Por isso é bom repetir: o nome dela é Cláudia Silva Ferreira. Quem a matou? A política que dá suporte às ações das UPPs nas favelas – não se trata “apenas” de policiais que já respondem inquérito por homicídio. Não é exceção à regra. Não é um número nas estatísticas. Matar Cláudias não pode ser aceito como caminho político para se combater o tráfico nas favelas. A morte dela é parte dessa política em que a polícia tem licença para matar, sejam bandidos ou inocentes, não importa, com o apoio silencioso de certas camadas da população que estão anestesiadas demais pra questionar alguma coisa.
Qual é a necessidade da UPP na favela? Nenhuma. Adianta implantar uma UPP sem escola, sem saneamento básico, sem o mínimo de estrutura estatal, se o tráfico encontra a moçada da favela desocupada e sem perspectiva? Adianta UPP se ela está matando pessoas como Claudia Ferreira, uma mulher que trabalhava fora de casa, cuidava de quatro filhos e ainda tomava conta das crianças de outras mulheres? E se Claudia Ferreira fosse traficante, e daí? Nenhum agente do estado tem o direito de matar quem quer que seja, mas ainda assim, no imaginário de muita gente, é só com violência que se combate a violência!
Precisamos começar neste ponto: Cláudia Ferreira deveria estar viva – foi assassinada por uma política que não a enxergou como ser humano, como pessoa. Quando a gente partir desse ponto, encontraremos melhores respostas para combater o tráfico.
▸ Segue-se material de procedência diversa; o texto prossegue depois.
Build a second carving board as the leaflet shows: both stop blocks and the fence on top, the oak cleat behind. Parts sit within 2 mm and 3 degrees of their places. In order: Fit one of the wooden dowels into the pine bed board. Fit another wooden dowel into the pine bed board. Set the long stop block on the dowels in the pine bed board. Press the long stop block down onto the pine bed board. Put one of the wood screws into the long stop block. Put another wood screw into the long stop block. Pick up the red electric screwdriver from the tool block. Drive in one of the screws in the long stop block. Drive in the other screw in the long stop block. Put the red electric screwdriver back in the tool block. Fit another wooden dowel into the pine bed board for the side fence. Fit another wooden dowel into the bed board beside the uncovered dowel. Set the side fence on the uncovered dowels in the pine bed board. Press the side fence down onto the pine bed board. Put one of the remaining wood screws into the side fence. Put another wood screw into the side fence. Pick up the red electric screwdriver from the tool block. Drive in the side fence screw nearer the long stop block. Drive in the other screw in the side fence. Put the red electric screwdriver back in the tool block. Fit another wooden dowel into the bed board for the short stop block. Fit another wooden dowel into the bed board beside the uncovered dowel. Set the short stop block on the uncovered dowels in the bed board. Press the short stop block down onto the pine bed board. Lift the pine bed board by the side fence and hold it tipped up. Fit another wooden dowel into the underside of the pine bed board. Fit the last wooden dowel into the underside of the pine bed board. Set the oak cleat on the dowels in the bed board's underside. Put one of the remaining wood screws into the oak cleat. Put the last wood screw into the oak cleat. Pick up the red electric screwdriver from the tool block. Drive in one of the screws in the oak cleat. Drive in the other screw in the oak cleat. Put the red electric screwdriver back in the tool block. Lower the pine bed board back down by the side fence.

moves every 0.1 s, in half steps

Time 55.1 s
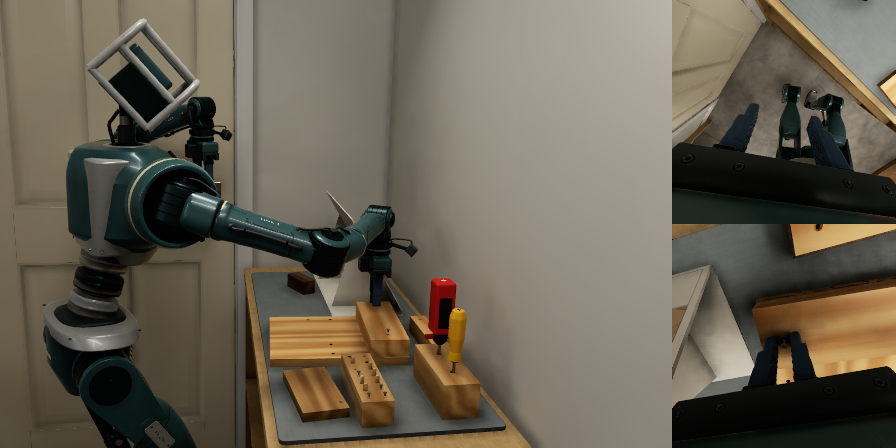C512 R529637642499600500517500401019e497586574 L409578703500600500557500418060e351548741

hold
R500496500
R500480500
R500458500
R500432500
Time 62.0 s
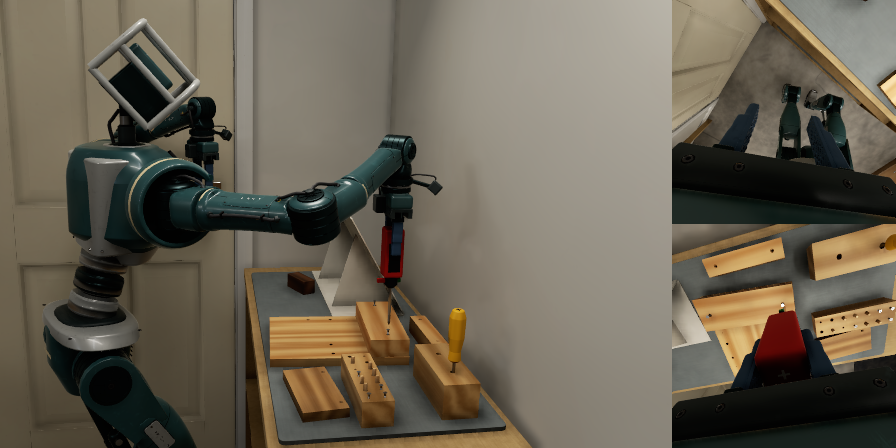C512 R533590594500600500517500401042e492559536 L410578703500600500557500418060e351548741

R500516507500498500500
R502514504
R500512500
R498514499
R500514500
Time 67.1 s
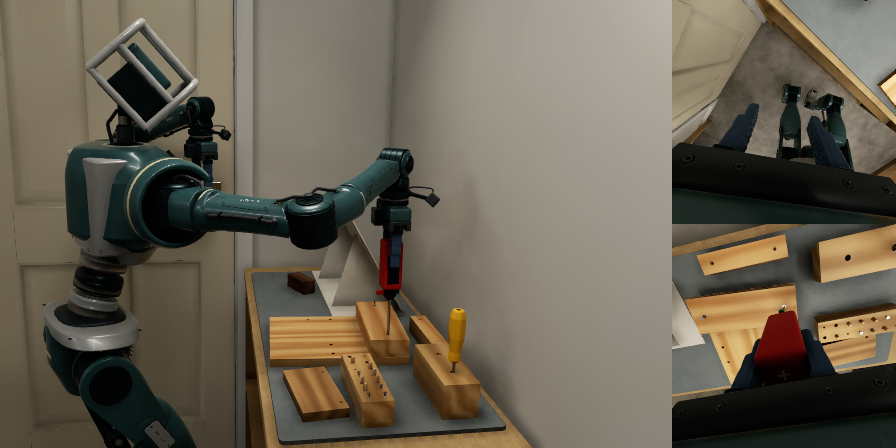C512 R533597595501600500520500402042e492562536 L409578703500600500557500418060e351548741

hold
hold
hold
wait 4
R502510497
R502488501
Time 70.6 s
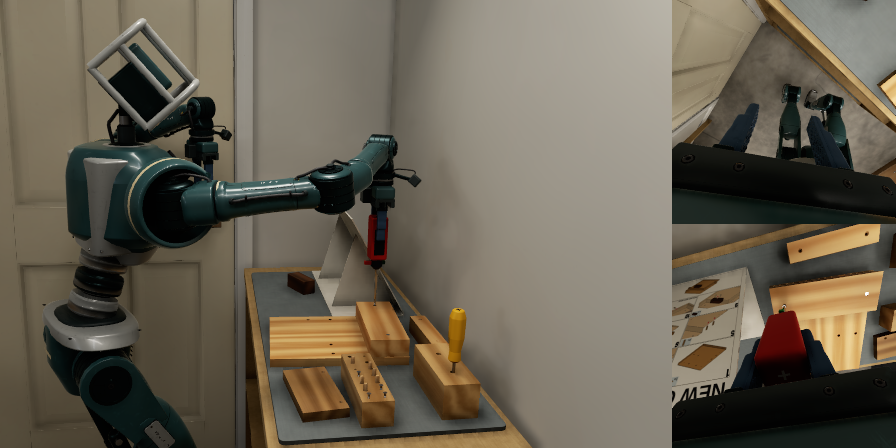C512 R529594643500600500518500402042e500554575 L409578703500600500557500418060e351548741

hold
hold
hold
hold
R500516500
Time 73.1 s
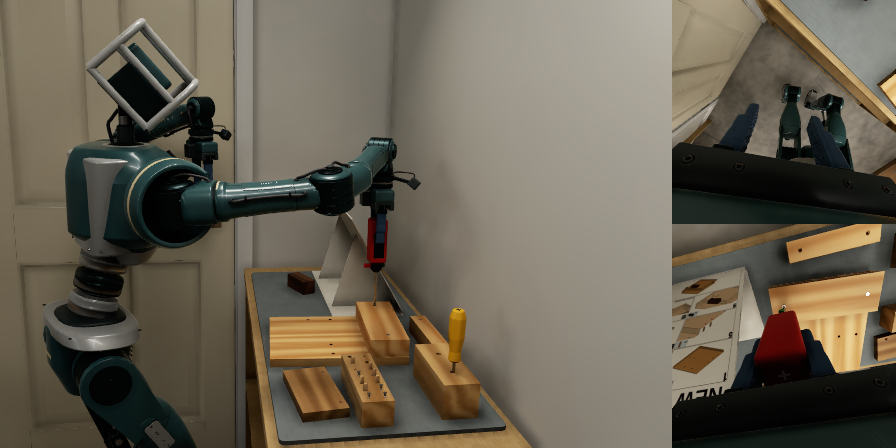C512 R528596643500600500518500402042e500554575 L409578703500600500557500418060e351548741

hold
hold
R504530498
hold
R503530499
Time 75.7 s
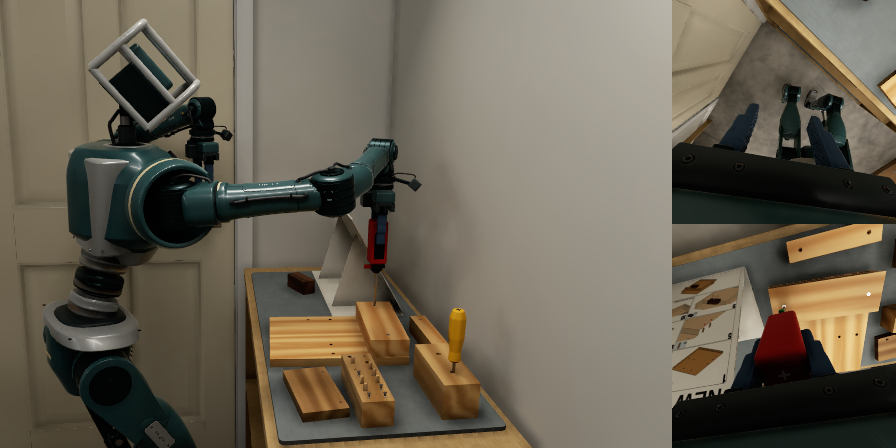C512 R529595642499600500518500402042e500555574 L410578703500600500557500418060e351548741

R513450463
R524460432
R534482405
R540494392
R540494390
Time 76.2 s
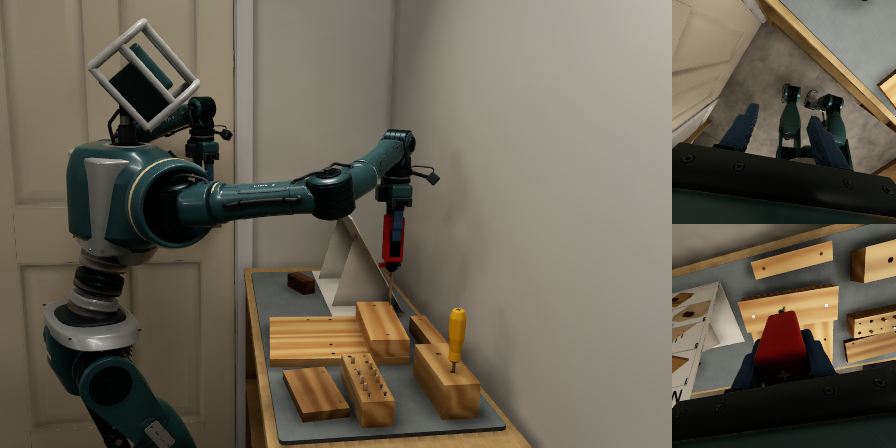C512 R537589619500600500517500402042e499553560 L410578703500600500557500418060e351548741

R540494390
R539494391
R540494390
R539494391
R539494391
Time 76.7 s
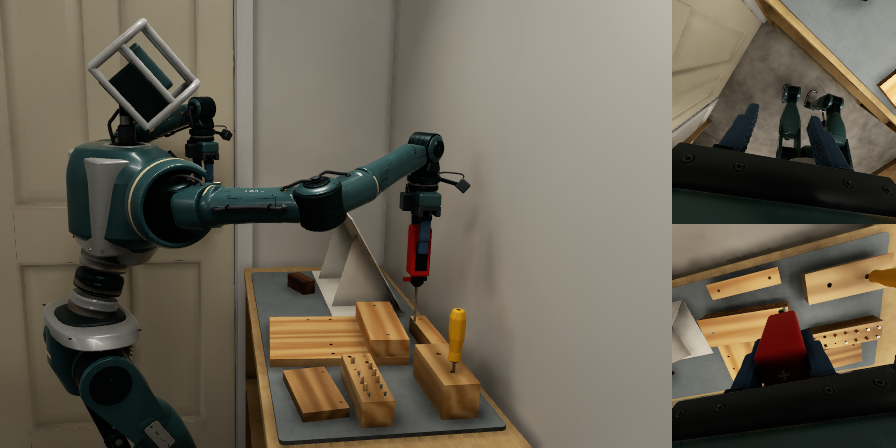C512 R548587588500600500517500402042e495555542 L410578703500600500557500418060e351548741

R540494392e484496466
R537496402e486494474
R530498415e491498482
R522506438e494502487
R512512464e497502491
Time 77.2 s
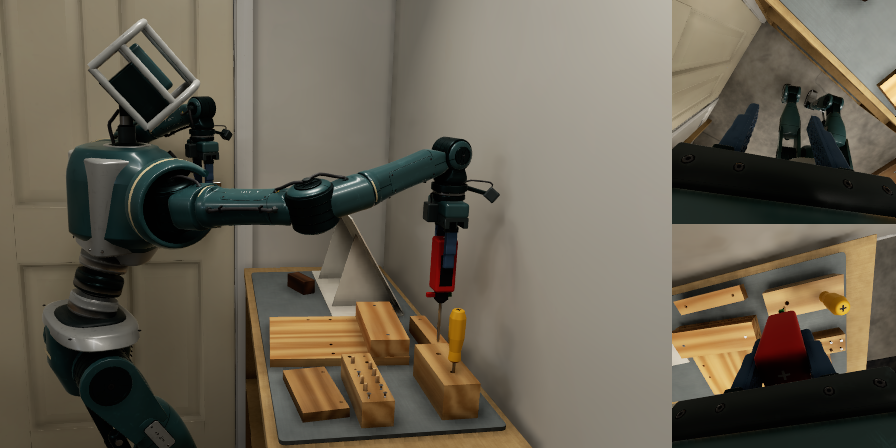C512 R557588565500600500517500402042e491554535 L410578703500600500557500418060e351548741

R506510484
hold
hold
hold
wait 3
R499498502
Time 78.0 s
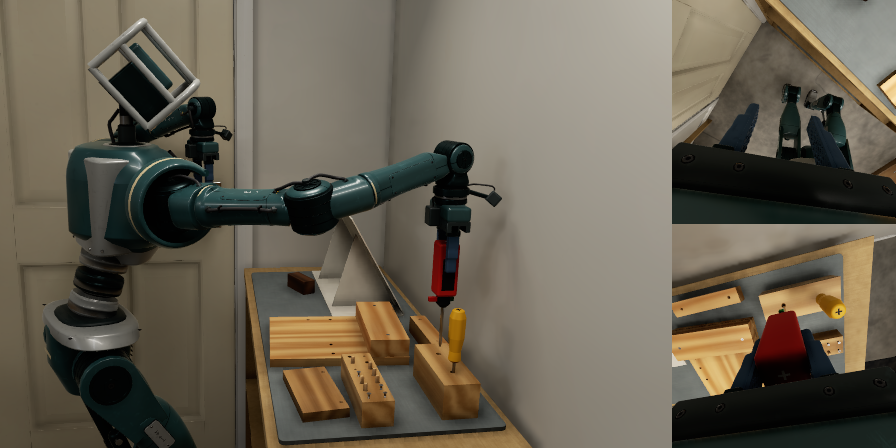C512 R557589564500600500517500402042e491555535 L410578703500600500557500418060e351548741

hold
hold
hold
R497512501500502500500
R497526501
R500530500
Precisamos dar nomes, precisamos contar as histórias por trás dos números: existem mães e pais que perdem filhos; filhos que perdem mães e pais, é toda uma teia social de amigos, vizinhos e conhecidos que se rompe. São cidadãos que vivem constantemente sob a ameaça da violência na próxima esquina e são obrigados a se acostumar com essa realidade. E não contam nem com a empatia dos jornais porque eles, na maioria das vezes, só chegam pra mostrar o enterro “de uma mulher” e o choro “dos parentes e amigos”. Não ficam pra mostrar como é que a vida continua ali, depois disso.
Importante, por exemplo, é cobrar do governo do Estado as consequências de suas ações desmedidas: como ficarão os familiares de Cláudia Ferreira? Quem vai se responsabilizar pelos cuidados dos filhos dela e das crianças que ela ajudava a tomar conta? As autoridades do Rio de Janeiro já não oferecem suporte para as crianças que têm pai e mãe na favela: falta creche, falta escola, falta saneamento básico, faltam centros de convivência. Será que os filhos de Cláudia Ferreira, que já não tinham apoio do Estado, serão indenizados de alguma forma?
O manifesto dos moradores do Complexo do Alemão é bastante incisivo na cobrança por escolas públicas e saneamento básico nas favelas e também na crítica às ações violentas dos policiais dentro das casas das pessoas. Precisamos ouvir essa população urgentemente! Clique aqui e veja como os moradores da comunidade cobriram a notícia. São muitas vozes que não aparecem com o devido destaque nos jornais tradicionais.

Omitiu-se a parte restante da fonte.